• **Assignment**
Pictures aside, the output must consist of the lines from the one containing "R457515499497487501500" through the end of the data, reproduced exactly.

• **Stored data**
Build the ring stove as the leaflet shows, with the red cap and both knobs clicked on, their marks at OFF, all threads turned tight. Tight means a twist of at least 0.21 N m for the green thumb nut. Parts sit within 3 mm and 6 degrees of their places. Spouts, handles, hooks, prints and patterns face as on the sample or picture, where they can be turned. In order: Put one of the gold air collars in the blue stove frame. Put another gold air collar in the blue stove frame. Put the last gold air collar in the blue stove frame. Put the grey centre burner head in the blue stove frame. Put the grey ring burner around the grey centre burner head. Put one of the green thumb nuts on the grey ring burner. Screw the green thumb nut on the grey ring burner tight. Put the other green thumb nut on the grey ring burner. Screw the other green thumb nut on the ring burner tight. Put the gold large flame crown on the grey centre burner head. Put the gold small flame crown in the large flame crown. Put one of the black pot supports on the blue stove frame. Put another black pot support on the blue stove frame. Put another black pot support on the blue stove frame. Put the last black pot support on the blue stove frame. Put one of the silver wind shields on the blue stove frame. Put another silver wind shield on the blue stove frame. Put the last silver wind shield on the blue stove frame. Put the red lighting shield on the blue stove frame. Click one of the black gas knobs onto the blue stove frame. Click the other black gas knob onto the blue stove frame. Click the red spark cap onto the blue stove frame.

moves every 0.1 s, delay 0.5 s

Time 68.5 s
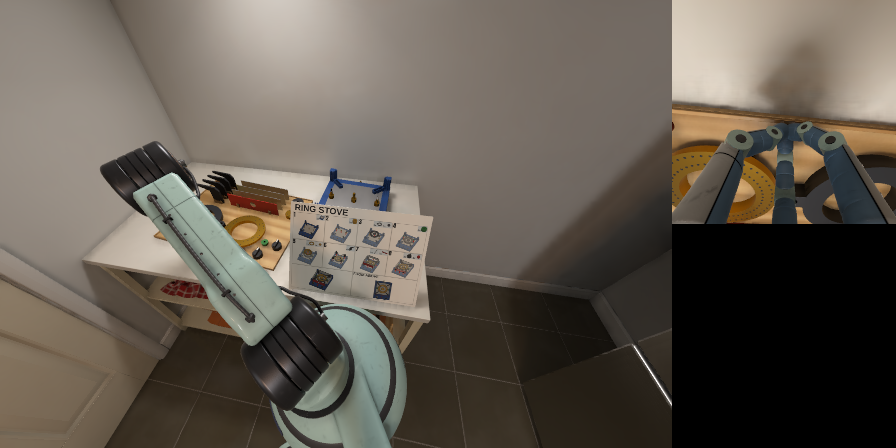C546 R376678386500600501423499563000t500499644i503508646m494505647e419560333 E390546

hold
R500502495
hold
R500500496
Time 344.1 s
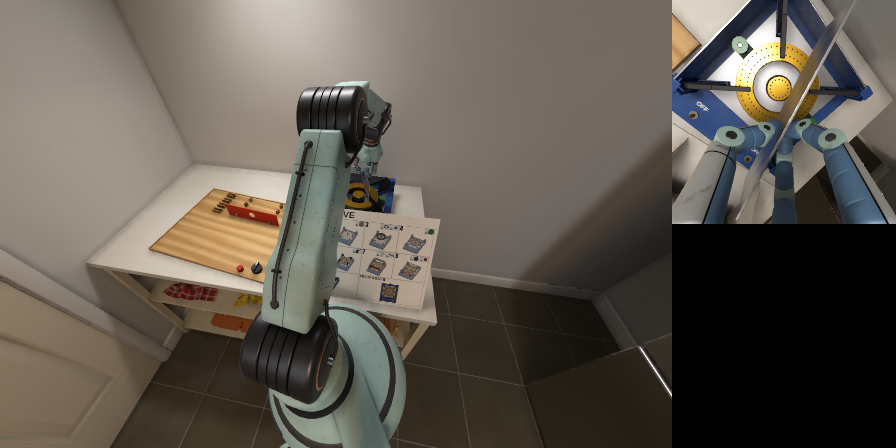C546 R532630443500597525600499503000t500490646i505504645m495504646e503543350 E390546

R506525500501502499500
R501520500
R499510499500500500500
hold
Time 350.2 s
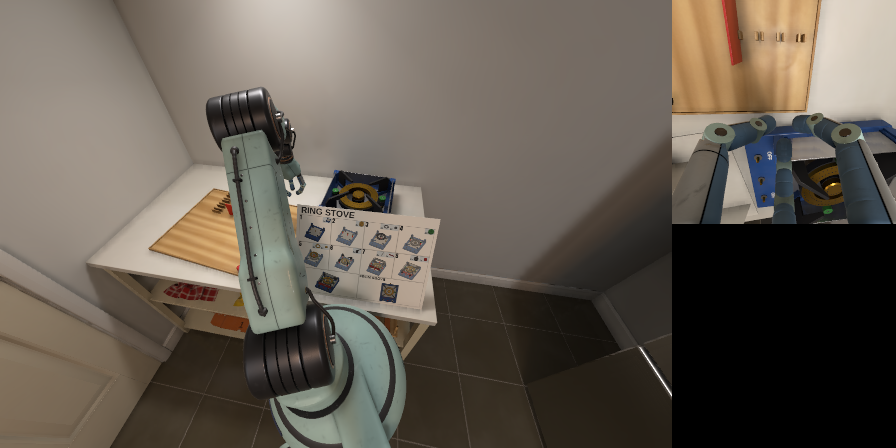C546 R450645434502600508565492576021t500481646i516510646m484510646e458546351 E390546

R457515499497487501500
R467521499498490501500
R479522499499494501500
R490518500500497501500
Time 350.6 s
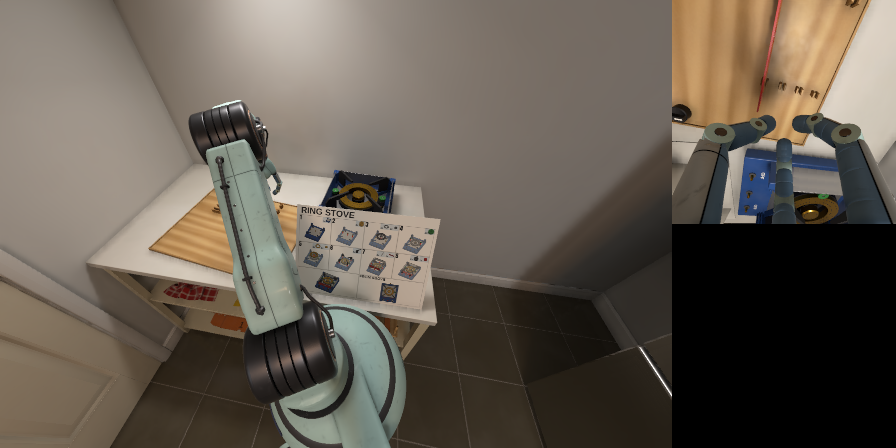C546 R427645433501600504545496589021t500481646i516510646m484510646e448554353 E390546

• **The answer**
R457515499497487501500
R467521499498490501500
R479522499499494501500
R490518500500497501500
Time 350.6 s
C546 R427645433501600504545496589021t500481646i516510646m484510646e448554353 E390546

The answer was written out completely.